The authors focused on what might happen where solid mantle rocks physically touch the molten or solid metal of the core. In the laboratory, they pressed together powdered olivine — a magnesium-rich silicate common in the Moon’s mantle — and pure iron metal under pressures and temperatures like those near the lunar core–mantle boundary. Under these conditions, a new, dense iron–magnesium oxide called magnesiowüstite formed along the contact. Chemically, this process amounts to iron metal being “rusted” by oxygen while swapping iron and magnesium atoms with the surrounding silicate. Thermodynamic calculations extended these experiments, showing that magnesiowüstite remains stable across a realistic range of temperatures and oxygen levels at lunar depths, as long as some extra oxygen is available to push the reaction forward.

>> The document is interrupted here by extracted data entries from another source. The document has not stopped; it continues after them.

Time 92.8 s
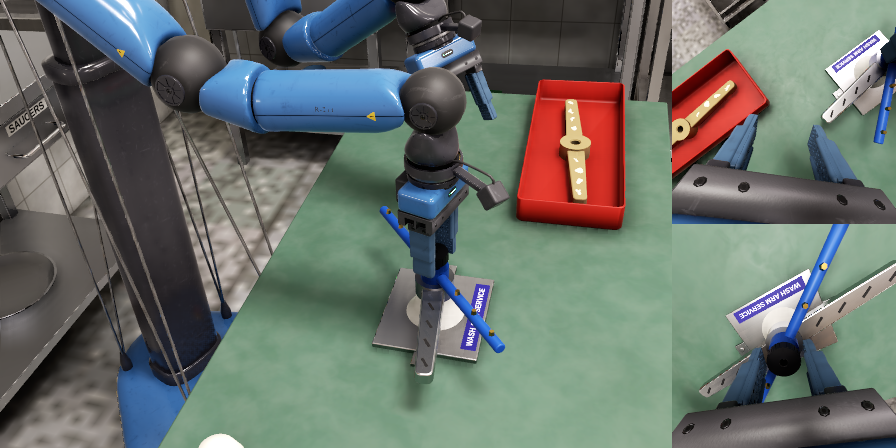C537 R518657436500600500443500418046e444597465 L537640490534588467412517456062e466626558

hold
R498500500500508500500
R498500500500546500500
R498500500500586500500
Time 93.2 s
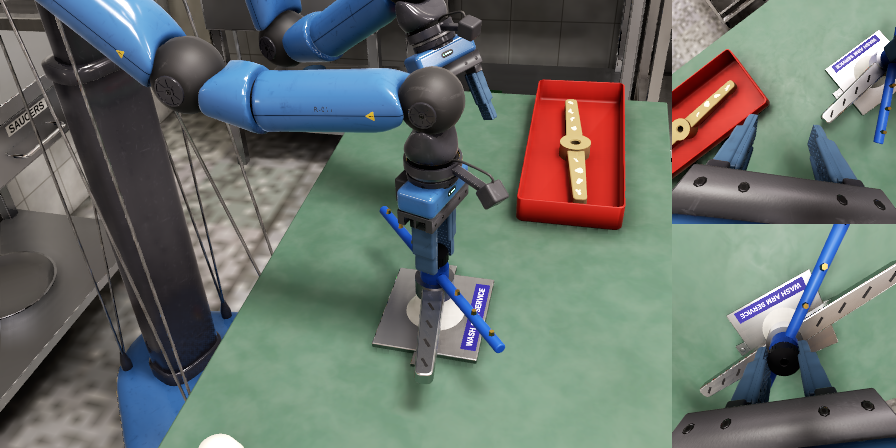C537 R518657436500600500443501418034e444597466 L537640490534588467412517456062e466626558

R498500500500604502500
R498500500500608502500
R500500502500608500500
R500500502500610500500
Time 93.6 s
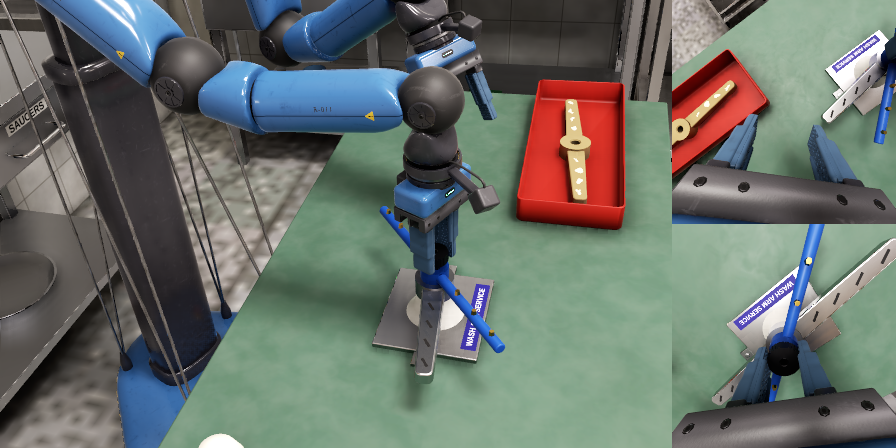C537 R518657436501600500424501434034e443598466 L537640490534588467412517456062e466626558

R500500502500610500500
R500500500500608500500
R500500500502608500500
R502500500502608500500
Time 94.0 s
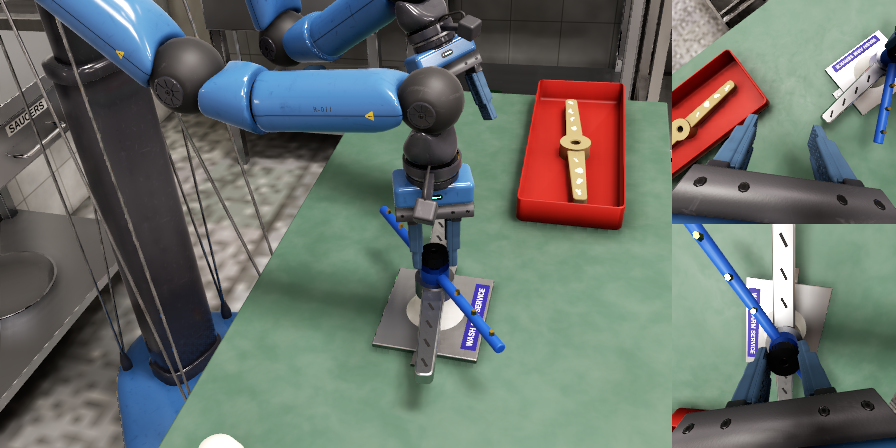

Listening to the New Mineral

To see whether this mineral could explain the odd seismic signals, the team manufactured magnesiowüstite samples with iron contents similar to those produced in their reaction experiments. Using synchrotron-based techniques, they squeezed and heated the samples while sending ultrasonic pulses through them to measure the speeds of compressional and shear waves. They found that the more iron the mineral contained, the slower the waves traveled. The iron-rich versions relevant to the Moon had wave speeds much lower than those of pure magnesium oxide and other Earth-like mantle minerals. Importantly, these iron-rich samples were also quite dense — a combination that resembles the strange properties inferred for the lunar low-velocity zone.

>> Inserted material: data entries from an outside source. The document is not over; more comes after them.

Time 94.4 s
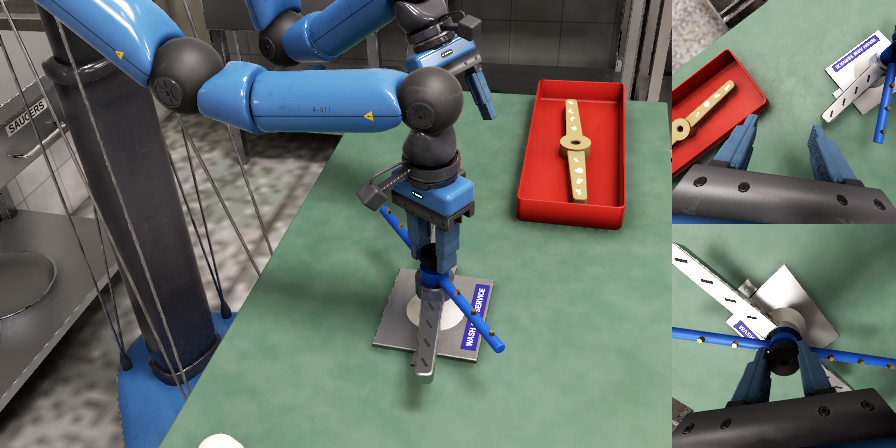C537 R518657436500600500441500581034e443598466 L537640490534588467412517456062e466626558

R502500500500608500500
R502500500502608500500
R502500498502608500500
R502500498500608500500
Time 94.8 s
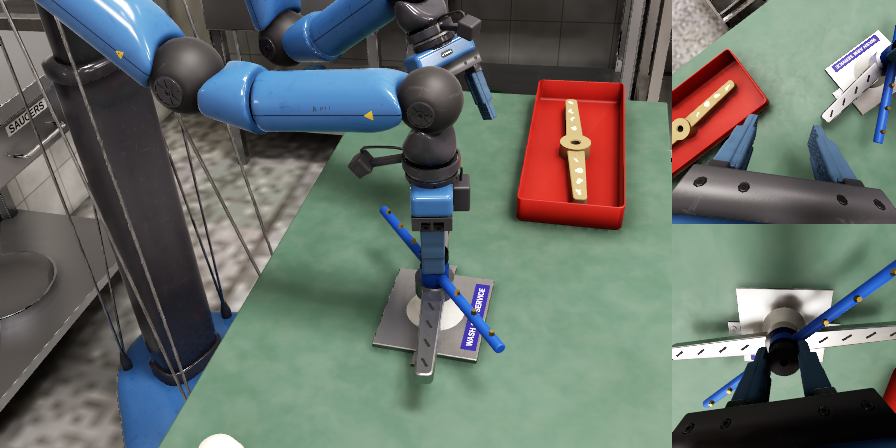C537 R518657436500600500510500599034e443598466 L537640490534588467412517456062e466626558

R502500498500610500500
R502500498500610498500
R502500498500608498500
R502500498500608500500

Building the Moon’s Mysterious Ring

The researchers then built simple mixtures in their models, combining small amounts of iron-rich magnesiowüstite with ordinary olivine and a pinch of silicate melt. They discovered that adding about 5–15 percent of this dense oxide, plus roughly 3.5 percent of melt, brings both wave speeds and density into line with the observed low-velocity zone around the core. Finally, they asked whether the Moon’s core could realistically supply enough oxygen over time to make that much magnesiowüstite. Earlier work shows that the young lunar core probably started out relatively rich in dissolved oxygen, which becomes less stable in metal as the core cools. As the Moon lost heat, that oxygen would be expelled upward, reacting with the base of the mantle and naturally creating the predicted mineral-rich ring.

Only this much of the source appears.